Conchita wrote in her book, Message of the Cross, “It is of vital urgency to have a clear awareness of what the Cross of Christ means, of what it accomplishes in the mystery of the person.”

In the Cross of Christ is our salvation and the invitation to join our suffering to his, Beckman explained. She shared that a season of her own suffering had been so heavy that she thought she would die from it.

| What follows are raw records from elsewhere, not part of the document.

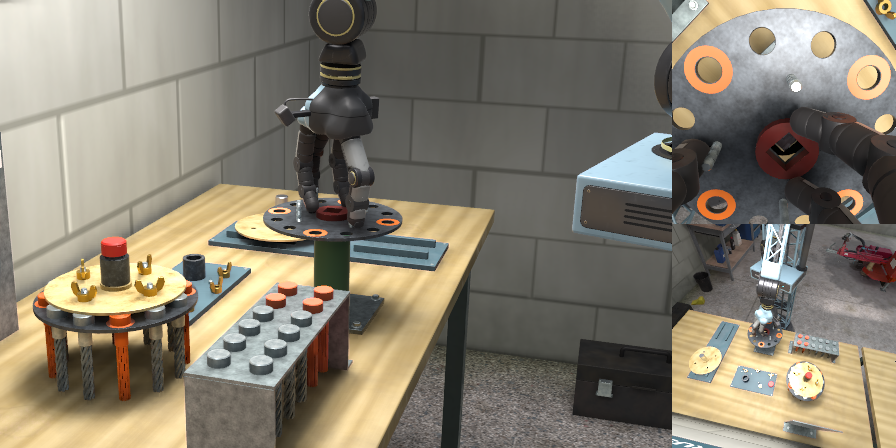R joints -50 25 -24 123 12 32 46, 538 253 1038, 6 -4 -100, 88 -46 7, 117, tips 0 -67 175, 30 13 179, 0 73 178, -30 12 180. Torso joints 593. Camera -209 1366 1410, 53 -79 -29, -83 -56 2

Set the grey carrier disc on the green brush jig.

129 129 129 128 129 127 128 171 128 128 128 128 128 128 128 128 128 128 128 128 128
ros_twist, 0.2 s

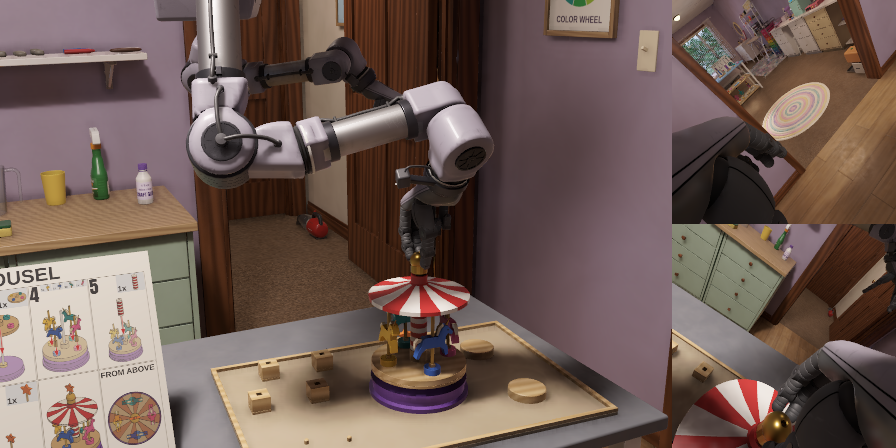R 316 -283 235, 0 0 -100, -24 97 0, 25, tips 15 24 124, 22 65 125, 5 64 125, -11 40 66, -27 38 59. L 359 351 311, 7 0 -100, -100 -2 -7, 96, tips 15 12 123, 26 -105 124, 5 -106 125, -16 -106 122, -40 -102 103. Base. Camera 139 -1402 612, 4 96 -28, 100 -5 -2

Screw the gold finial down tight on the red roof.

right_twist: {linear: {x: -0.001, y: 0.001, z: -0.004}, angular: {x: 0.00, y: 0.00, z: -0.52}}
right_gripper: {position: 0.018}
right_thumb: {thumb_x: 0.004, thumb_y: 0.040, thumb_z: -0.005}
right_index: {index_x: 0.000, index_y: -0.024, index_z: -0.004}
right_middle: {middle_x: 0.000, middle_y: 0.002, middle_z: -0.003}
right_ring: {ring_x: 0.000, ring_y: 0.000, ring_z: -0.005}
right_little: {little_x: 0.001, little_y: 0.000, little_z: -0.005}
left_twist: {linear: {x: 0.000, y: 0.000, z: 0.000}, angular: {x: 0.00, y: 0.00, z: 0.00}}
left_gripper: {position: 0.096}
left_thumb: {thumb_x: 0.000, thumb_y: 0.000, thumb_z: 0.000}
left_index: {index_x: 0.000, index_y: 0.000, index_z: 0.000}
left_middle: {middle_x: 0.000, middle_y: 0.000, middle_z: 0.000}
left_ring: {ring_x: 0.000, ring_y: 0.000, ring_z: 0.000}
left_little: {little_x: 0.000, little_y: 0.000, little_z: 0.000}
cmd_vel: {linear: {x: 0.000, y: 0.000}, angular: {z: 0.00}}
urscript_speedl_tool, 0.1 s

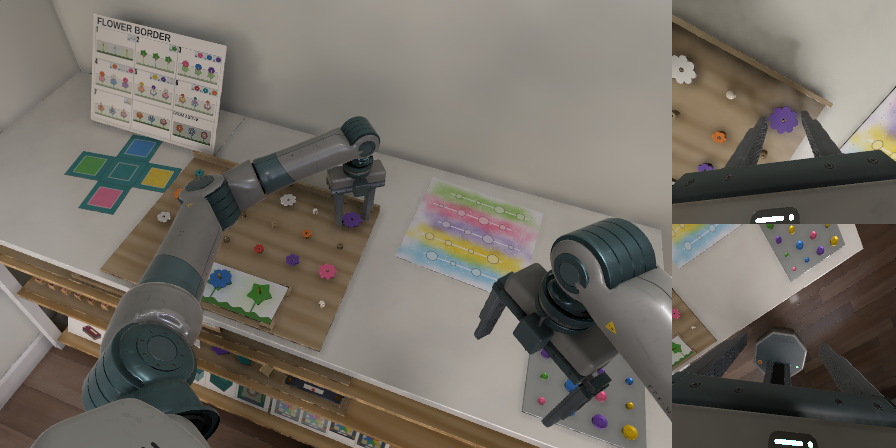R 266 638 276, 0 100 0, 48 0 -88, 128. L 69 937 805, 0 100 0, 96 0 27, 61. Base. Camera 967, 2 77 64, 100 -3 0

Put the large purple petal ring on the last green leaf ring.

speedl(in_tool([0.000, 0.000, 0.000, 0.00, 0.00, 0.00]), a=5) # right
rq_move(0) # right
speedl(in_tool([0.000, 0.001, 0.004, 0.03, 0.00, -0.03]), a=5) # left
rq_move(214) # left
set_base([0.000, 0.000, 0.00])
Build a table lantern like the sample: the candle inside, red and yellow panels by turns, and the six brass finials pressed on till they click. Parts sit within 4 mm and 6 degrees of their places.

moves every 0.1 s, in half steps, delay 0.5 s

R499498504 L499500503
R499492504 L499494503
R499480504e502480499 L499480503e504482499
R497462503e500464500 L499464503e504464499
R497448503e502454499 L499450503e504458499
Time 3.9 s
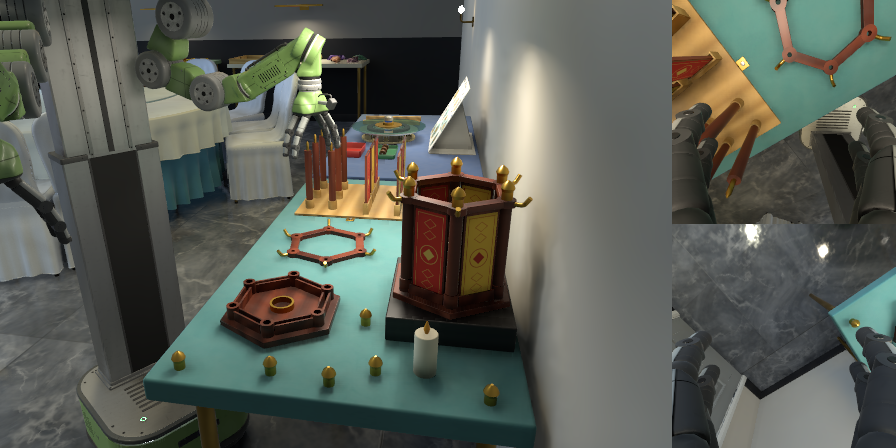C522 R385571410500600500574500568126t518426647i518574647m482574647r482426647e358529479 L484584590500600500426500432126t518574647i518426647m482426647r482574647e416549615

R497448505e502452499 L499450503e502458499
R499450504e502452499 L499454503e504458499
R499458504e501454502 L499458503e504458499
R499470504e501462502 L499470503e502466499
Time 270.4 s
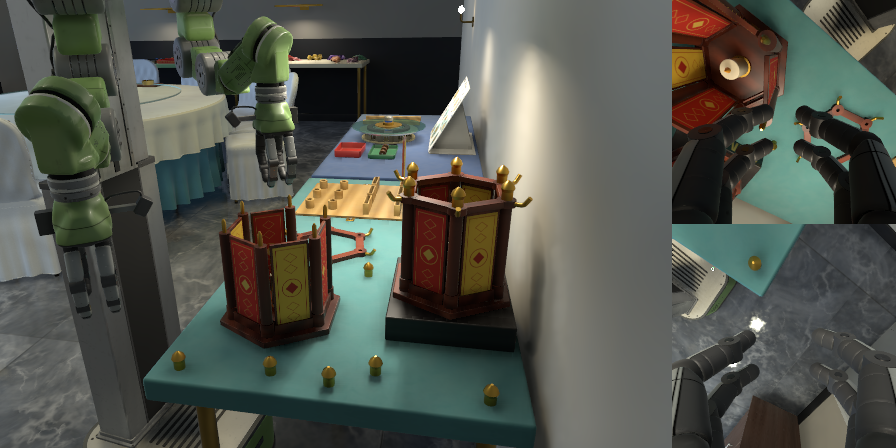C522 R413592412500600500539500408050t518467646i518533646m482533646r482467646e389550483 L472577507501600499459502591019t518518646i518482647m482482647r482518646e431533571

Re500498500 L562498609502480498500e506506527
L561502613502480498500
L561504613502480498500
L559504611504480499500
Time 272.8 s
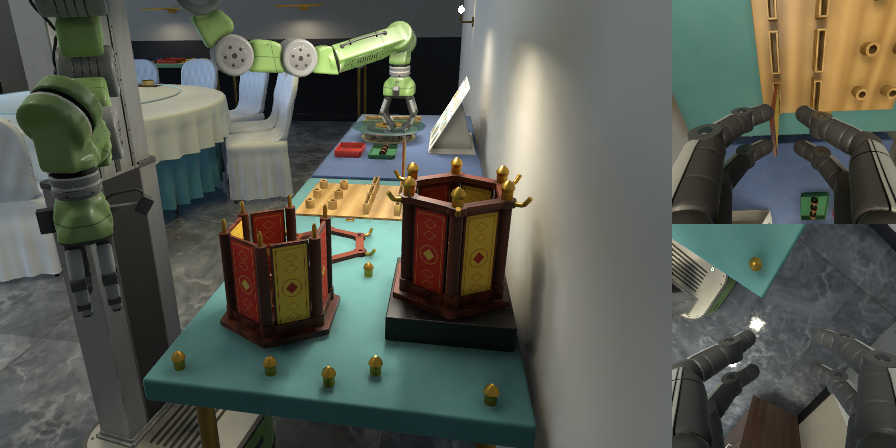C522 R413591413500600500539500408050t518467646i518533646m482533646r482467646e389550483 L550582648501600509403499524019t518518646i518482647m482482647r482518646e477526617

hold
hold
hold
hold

“The only solace I ever received was uniting my suffering to Jesus on the Cross. When I placed my pain next to Christ’s passion, I gained perspective and purpose.” She explained that the Cross is a love story and through Christ’s wounds, ours are healed and that when we suffer, Christ is mystically holding us. “Suffering for sufferings sake is evil (see 1 Corinthians 13:3),” Beckman wrote. “Suffering has meaning and value only when united to Jesus’ cross.”


Visions of The Cross

Conchita received visions of a heart on a cross, surrounded by flames, pierced by a lance and pulsating with love. Jesus explained to her that it was a continuation of the devotion to his Sacred Heart given to St. Margaret Mary Alacoque (1647-1690). Through Conchita’s messages from Jesus, the Apostleship of the Cross developed into a new school of spirituality in 1895, founded in Mexico by the Venerable Ramón Ibarra González, then Bishop of Chilapa, Guerrero. 

Jesus told Conchita:

I wish the Cross to reign. Today, it is presented to the world with my heart so that it may bring souls to make sacrifices. No true love is without sacrifices. Therein is the repose of the soul, the soul inebriated by love delights in its life. … The essence of this work consists in making known the interior sufferings of my Heart which are ignored, and which constitute for me a more painful Passion than that which my body underwent on Calvary, on account of its intensity and its duration, mystically perpetuated in the Eucharist.

Jesus shared with Conchita that the world has known of the love of his Sacred Heart through St. Margaret Mary and now through her, it would learn of the suffering of his heart. In a letter to Father Jose Alzola, a Jesuit provincial, Conchita wrote that Jesus told her:

I say again, there must be a penetration into the Interior of this boundless ocean of bitterness and an extension of knowledge of it throughout the world, for by bringing about the union of the suffering of the faithful with the immensity of the sufferings of my Heart, for their suffering is mostly wasted. I wish them to profit from it by way of the Apostolate of the Cross for the benefit of souls and for consolation of my Heart.”

“Jesus wants the world to profit by uniting its vast suffering to the immensity of his suffering on the Cross,” Beckman wrote. “The message is rejected today. Jesus searches for men in women of all vocations to be brave in their witness to the power of the Cross. How often do we consider the interior sufferings of Jesus and offer consolation or reparation?”

She pointed out that we should certainly pray for the alleviation of our suffering.

“But whatever suffering remains, if the healing doesn’t come, then the offering of suffering in union with the Cross is a powerful act of love.”